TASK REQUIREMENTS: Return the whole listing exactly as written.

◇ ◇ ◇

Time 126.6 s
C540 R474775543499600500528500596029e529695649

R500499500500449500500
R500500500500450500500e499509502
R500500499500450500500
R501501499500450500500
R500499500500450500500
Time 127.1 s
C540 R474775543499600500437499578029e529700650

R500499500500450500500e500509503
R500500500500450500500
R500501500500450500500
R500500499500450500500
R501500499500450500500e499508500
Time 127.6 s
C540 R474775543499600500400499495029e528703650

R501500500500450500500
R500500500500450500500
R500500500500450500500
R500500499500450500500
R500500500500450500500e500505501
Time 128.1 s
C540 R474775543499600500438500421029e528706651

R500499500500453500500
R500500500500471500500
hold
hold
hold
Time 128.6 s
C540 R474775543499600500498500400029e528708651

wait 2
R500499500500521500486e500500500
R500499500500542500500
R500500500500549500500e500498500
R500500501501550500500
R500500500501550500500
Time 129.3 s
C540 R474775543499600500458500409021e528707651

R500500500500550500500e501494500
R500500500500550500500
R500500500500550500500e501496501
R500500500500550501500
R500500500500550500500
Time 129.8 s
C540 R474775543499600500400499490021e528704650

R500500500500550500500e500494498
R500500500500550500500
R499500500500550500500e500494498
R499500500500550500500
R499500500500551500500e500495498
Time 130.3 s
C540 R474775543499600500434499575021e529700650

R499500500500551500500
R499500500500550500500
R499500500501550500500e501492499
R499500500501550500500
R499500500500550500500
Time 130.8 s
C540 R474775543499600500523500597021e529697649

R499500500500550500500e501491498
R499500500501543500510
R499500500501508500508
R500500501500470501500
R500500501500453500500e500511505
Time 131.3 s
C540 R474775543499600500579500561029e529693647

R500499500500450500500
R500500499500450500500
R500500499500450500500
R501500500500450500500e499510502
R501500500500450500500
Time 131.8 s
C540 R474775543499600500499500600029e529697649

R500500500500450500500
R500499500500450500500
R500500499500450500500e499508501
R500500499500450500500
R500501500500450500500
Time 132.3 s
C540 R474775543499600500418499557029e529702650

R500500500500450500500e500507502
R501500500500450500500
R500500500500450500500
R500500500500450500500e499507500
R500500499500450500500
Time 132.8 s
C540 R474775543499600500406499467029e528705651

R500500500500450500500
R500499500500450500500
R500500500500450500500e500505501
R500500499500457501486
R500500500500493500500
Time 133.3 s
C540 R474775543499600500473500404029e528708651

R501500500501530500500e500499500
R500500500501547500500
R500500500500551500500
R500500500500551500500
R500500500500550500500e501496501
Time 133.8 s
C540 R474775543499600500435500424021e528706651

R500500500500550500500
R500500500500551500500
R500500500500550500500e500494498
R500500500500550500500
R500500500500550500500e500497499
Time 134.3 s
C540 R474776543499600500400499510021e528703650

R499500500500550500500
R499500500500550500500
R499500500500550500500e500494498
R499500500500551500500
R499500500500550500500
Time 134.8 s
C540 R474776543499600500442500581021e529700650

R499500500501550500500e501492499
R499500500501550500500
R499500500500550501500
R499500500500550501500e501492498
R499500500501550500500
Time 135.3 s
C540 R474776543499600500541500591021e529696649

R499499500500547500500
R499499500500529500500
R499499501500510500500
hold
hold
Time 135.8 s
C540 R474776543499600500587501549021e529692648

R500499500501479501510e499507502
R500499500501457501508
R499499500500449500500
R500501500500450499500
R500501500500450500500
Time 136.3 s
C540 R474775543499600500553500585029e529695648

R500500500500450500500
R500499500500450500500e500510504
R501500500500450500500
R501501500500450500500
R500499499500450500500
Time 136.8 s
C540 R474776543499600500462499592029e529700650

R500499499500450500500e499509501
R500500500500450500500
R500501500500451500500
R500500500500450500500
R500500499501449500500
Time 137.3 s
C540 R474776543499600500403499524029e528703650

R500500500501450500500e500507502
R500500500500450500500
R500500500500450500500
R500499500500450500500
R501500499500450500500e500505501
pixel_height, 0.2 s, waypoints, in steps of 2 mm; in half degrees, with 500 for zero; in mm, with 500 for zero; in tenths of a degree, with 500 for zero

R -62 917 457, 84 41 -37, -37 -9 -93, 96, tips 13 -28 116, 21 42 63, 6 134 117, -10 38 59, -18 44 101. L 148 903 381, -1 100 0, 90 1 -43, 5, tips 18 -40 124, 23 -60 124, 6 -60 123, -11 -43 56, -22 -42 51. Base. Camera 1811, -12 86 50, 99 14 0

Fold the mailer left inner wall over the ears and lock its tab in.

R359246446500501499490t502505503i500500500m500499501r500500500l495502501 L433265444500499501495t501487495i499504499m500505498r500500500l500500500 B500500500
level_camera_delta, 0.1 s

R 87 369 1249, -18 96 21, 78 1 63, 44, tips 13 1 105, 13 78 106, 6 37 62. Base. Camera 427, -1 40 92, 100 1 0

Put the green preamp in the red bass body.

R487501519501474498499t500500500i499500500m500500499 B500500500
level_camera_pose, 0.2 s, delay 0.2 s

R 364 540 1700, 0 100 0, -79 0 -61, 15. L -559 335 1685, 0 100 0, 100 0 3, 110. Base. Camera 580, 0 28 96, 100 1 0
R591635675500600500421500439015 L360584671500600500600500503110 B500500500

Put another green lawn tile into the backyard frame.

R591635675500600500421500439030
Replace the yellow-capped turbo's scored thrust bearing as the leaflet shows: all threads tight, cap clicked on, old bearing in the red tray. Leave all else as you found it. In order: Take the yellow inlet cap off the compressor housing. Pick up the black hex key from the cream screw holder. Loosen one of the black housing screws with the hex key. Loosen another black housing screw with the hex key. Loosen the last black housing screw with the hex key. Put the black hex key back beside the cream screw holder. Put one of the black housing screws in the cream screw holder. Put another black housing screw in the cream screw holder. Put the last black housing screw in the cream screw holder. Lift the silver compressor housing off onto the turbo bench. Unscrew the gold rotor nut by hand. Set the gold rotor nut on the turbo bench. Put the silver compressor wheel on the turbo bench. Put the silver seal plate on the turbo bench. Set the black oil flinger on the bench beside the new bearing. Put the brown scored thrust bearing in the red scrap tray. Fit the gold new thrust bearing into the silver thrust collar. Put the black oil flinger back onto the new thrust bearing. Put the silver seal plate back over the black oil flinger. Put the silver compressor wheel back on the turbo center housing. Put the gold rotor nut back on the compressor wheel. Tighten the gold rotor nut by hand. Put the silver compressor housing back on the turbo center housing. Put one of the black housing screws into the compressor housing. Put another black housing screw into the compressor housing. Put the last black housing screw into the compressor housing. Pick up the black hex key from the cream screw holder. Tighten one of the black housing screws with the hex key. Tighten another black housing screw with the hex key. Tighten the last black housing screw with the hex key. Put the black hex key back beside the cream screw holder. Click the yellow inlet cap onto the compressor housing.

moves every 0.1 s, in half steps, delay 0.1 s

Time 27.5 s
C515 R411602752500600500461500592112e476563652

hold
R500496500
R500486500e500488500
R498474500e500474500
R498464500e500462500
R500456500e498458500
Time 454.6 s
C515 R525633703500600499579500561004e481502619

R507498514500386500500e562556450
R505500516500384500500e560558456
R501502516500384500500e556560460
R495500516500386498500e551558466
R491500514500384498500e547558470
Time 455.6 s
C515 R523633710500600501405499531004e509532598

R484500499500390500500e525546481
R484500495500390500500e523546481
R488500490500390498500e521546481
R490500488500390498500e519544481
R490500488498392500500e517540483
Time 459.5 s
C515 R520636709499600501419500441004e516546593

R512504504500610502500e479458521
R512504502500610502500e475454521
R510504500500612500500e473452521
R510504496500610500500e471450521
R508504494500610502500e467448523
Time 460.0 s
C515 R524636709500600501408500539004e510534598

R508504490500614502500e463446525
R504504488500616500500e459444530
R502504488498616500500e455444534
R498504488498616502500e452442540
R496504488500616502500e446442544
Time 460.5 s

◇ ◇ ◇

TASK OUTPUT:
Time 126.6 s
C540 R474775543499600500528500596029e529695649

R500499500500449500500
R500500500500450500500e499509502
R500500499500450500500
R501501499500450500500
R500499500500450500500
Time 127.1 s
C540 R474775543499600500437499578029e529700650

R500499500500450500500e500509503
R500500500500450500500
R500501500500450500500
R500500499500450500500
R501500499500450500500e499508500
Time 127.6 s
C540 R474775543499600500400499495029e528703650

R501500500500450500500
R500500500500450500500
R500500500500450500500
R500500499500450500500
R500500500500450500500e500505501
Time 128.1 s
C540 R474775543499600500438500421029e528706651

R500499500500453500500
R500500500500471500500
hold
hold
hold
Time 128.6 s
C540 R474775543499600500498500400029e528708651

wait 2
R500499500500521500486e500500500
R500499500500542500500
R500500500500549500500e500498500
R500500501501550500500
R500500500501550500500
Time 129.3 s
C540 R474775543499600500458500409021e528707651

R500500500500550500500e501494500
R500500500500550500500
R500500500500550500500e501496501
R500500500500550501500
R500500500500550500500
Time 129.8 s
C540 R474775543499600500400499490021e528704650

R500500500500550500500e500494498
R500500500500550500500
R499500500500550500500e500494498
R499500500500550500500
R499500500500551500500e500495498
Time 130.3 s
C540 R474775543499600500434499575021e529700650

R499500500500551500500
R499500500500550500500
R499500500501550500500e501492499
R499500500501550500500
R499500500500550500500
Time 130.8 s
C540 R474775543499600500523500597021e529697649

R499500500500550500500e501491498
R499500500501543500510
R499500500501508500508
R500500501500470501500
R500500501500453500500e500511505
Time 131.3 s
C540 R474775543499600500579500561029e529693647

R500499500500450500500
R500500499500450500500
R500500499500450500500
R501500500500450500500e499510502
R501500500500450500500
Time 131.8 s
C540 R474775543499600500499500600029e529697649

R500500500500450500500
R500499500500450500500
R500500499500450500500e499508501
R500500499500450500500
R500501500500450500500
Time 132.3 s
C540 R474775543499600500418499557029e529702650

R500500500500450500500e500507502
R501500500500450500500
R500500500500450500500
R500500500500450500500e499507500
R500500499500450500500
Time 132.8 s
C540 R474775543499600500406499467029e528705651

R500500500500450500500
R500499500500450500500
R500500500500450500500e500505501
R500500499500457501486
R500500500500493500500
Time 133.3 s
C540 R474775543499600500473500404029e528708651

R501500500501530500500e500499500
R500500500501547500500
R500500500500551500500
R500500500500551500500
R500500500500550500500e501496501
Time 133.8 s
C540 R474775543499600500435500424021e528706651

R500500500500550500500
R500500500500551500500
R500500500500550500500e500494498
R500500500500550500500
R500500500500550500500e500497499
Time 134.3 s
C540 R474776543499600500400499510021e528703650

R499500500500550500500
R499500500500550500500
R499500500500550500500e500494498
R499500500500551500500
R499500500500550500500
Time 134.8 s
C540 R474776543499600500442500581021e529700650

R499500500501550500500e501492499
R499500500501550500500
R499500500500550501500
R499500500500550501500e501492498
R499500500501550500500
Time 135.3 s
C540 R474776543499600500541500591021e529696649

R499499500500547500500
R499499500500529500500
R499499501500510500500
hold
hold
Time 135.8 s
C540 R474776543499600500587501549021e529692648

R500499500501479501510e499507502
R500499500501457501508
R499499500500449500500
R500501500500450499500
R500501500500450500500
Time 136.3 s
C540 R474775543499600500553500585029e529695648

R500500500500450500500
R500499500500450500500e500510504
R501500500500450500500
R501501500500450500500
R500499499500450500500
Time 136.8 s
C540 R474776543499600500462499592029e529700650

R500499499500450500500e499509501
R500500500500450500500
R500501500500451500500
R500500500500450500500
R500500499501449500500
Time 137.3 s
C540 R474776543499600500403499524029e528703650

R500500500501450500500e500507502
R500500500500450500500
R500500500500450500500
R500499500500450500500
R501500499500450500500e500505501
pixel_height, 0.2 s, waypoints, in steps of 2 mm; in half degrees, with 500 for zero; in mm, with 500 for zero; in tenths of a degree, with 500 for zero

R -62 917 457, 84 41 -37, -37 -9 -93, 96, tips 13 -28 116, 21 42 63, 6 134 117, -10 38 59, -18 44 101. L 148 903 381, -1 100 0, 90 1 -43, 5, tips 18 -40 124, 23 -60 124, 6 -60 123, -11 -43 56, -22 -42 51. Base. Camera 1811, -12 86 50, 99 14 0

Fold the mailer left inner wall over the ears and lock its tab in.

R359246446500501499490t502505503i500500500m500499501r500500500l495502501 L433265444500499501495t501487495i499504499m500505498r500500500l500500500 B500500500
level_camera_delta, 0.1 s

R 87 369 1249, -18 96 21, 78 1 63, 44, tips 13 1 105, 13 78 106, 6 37 62. Base. Camera 427, -1 40 92, 100 1 0

Put the green preamp in the red bass body.

R487501519501474498499t500500500i499500500m500500499 B500500500
level_camera_pose, 0.2 s, delay 0.2 s

R 364 540 1700, 0 100 0, -79 0 -61, 15. L -559 335 1685, 0 100 0, 100 0 3, 110. Base. Camera 580, 0 28 96, 100 1 0
R591635675500600500421500439015 L360584671500600500600500503110 B500500500

Put another green lawn tile into the backyard frame.

R591635675500600500421500439030
Replace the yellow-capped turbo's scored thrust bearing as the leaflet shows: all threads tight, cap clicked on, old bearing in the red tray. Leave all else as you found it. In order: Take the yellow inlet cap off the compressor housing. Pick up the black hex key from the cream screw holder. Loosen one of the black housing screws with the hex key. Loosen another black housing screw with the hex key. Loosen the last black housing screw with the hex key. Put the black hex key back beside the cream screw holder. Put one of the black housing screws in the cream screw holder. Put another black housing screw in the cream screw holder. Put the last black housing screw in the cream screw holder. Lift the silver compressor housing off onto the turbo bench. Unscrew the gold rotor nut by hand. Set the gold rotor nut on the turbo bench. Put the silver compressor wheel on the turbo bench. Put the silver seal plate on the turbo bench. Set the black oil flinger on the bench beside the new bearing. Put the brown scored thrust bearing in the red scrap tray. Fit the gold new thrust bearing into the silver thrust collar. Put the black oil flinger back onto the new thrust bearing. Put the silver seal plate back over the black oil flinger. Put the silver compressor wheel back on the turbo center housing. Put the gold rotor nut back on the compressor wheel. Tighten the gold rotor nut by hand. Put the silver compressor housing back on the turbo center housing. Put one of the black housing screws into the compressor housing. Put another black housing screw into the compressor housing. Put the last black housing screw into the compressor housing. Pick up the black hex key from the cream screw holder. Tighten one of the black housing screws with the hex key. Tighten another black housing screw with the hex key. Tighten the last black housing screw with the hex key. Put the black hex key back beside the cream screw holder. Click the yellow inlet cap onto the compressor housing.

moves every 0.1 s, in half steps, delay 0.1 s

Time 27.5 s
C515 R411602752500600500461500592112e476563652

hold
R500496500
R500486500e500488500
R498474500e500474500
R498464500e500462500
R500456500e498458500
Time 454.6 s
C515 R525633703500600499579500561004e481502619

R507498514500386500500e562556450
R505500516500384500500e560558456
R501502516500384500500e556560460
R495500516500386498500e551558466
R491500514500384498500e547558470
Time 455.6 s
C515 R523633710500600501405499531004e509532598

R484500499500390500500e525546481
R484500495500390500500e523546481
R488500490500390498500e521546481
R490500488500390498500e519544481
R490500488498392500500e517540483
Time 459.5 s
C515 R520636709499600501419500441004e516546593

R512504504500610502500e479458521
R512504502500610502500e475454521
R510504500500612500500e473452521
R510504496500610500500e471450521
R508504494500610502500e467448523
Time 460.0 s
C515 R524636709500600501408500539004e510534598

R508504490500614502500e463446525
R504504488500616500500e459444530
R502504488498616500500e455444534
R498504488498616502500e452442540
R496504488500616502500e446442544
Time 460.5 s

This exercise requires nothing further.